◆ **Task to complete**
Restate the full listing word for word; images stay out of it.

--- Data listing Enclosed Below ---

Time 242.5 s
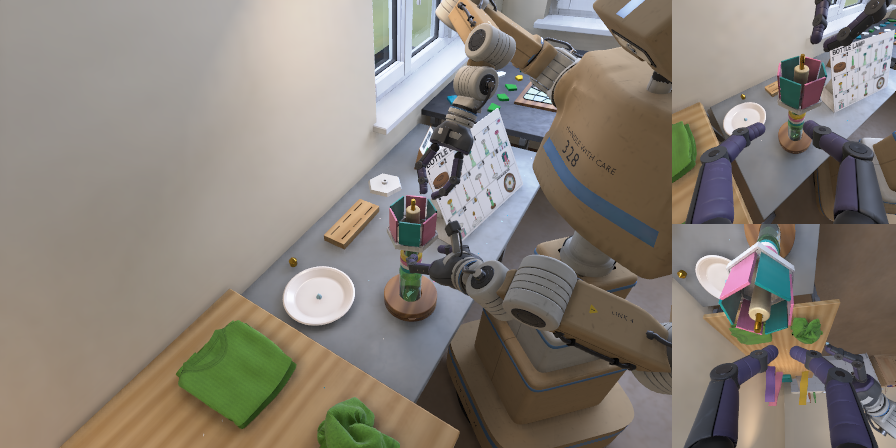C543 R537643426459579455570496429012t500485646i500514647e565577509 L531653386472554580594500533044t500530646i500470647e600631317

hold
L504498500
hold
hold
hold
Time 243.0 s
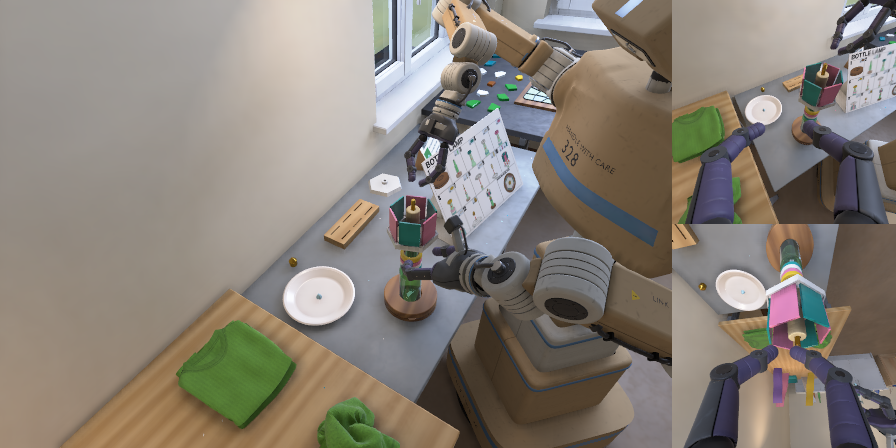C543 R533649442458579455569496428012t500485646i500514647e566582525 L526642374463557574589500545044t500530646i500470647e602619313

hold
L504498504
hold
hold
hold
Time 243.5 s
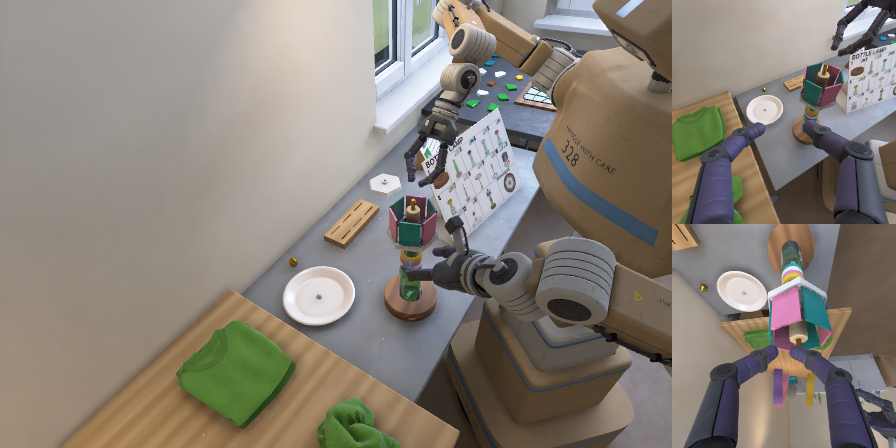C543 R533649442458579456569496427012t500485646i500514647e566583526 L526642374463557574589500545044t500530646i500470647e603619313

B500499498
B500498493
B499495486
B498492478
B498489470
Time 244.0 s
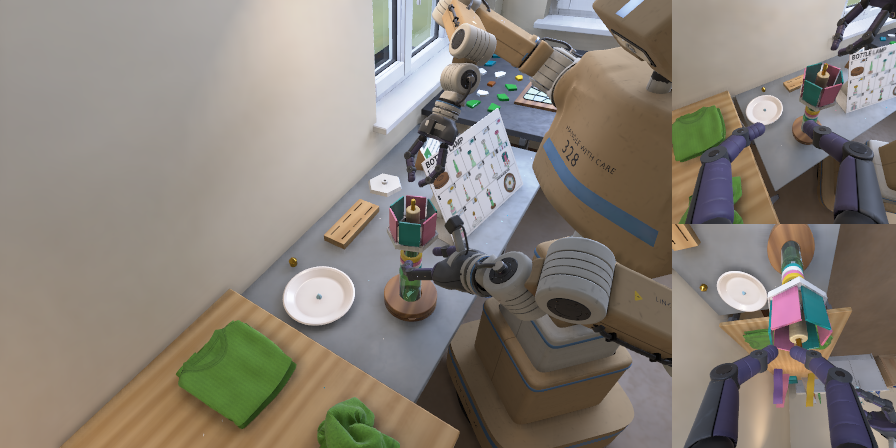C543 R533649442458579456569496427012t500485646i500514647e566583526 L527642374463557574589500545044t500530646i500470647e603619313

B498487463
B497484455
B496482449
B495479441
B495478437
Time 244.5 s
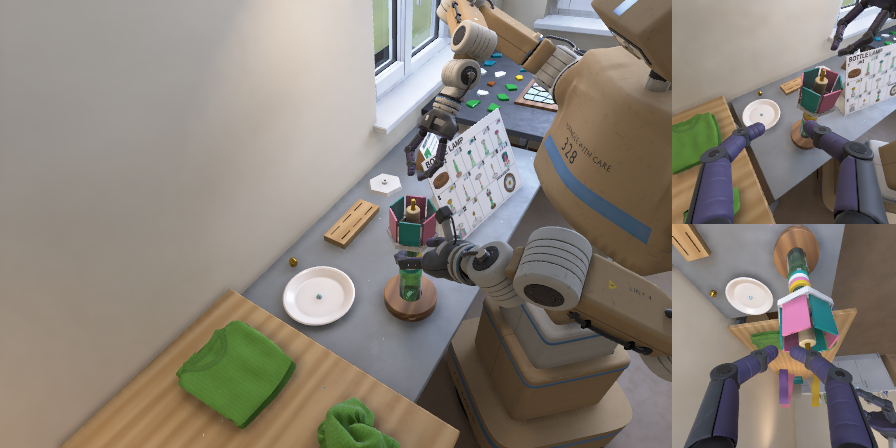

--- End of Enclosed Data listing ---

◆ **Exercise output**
Time 242.5 s
C543 R537643426459579455570496429012t500485646i500514647e565577509 L531653386472554580594500533044t500530646i500470647e600631317

hold
L504498500
hold
hold
hold
Time 243.0 s
C543 R533649442458579455569496428012t500485646i500514647e566582525 L526642374463557574589500545044t500530646i500470647e602619313

hold
L504498504
hold
hold
hold
Time 243.5 s
C543 R533649442458579456569496427012t500485646i500514647e566583526 L526642374463557574589500545044t500530646i500470647e603619313

B500499498
B500498493
B499495486
B498492478
B498489470
Time 244.0 s
C543 R533649442458579456569496427012t500485646i500514647e566583526 L527642374463557574589500545044t500530646i500470647e603619313

B498487463
B497484455
B496482449
B495479441
B495478437
Time 244.5 s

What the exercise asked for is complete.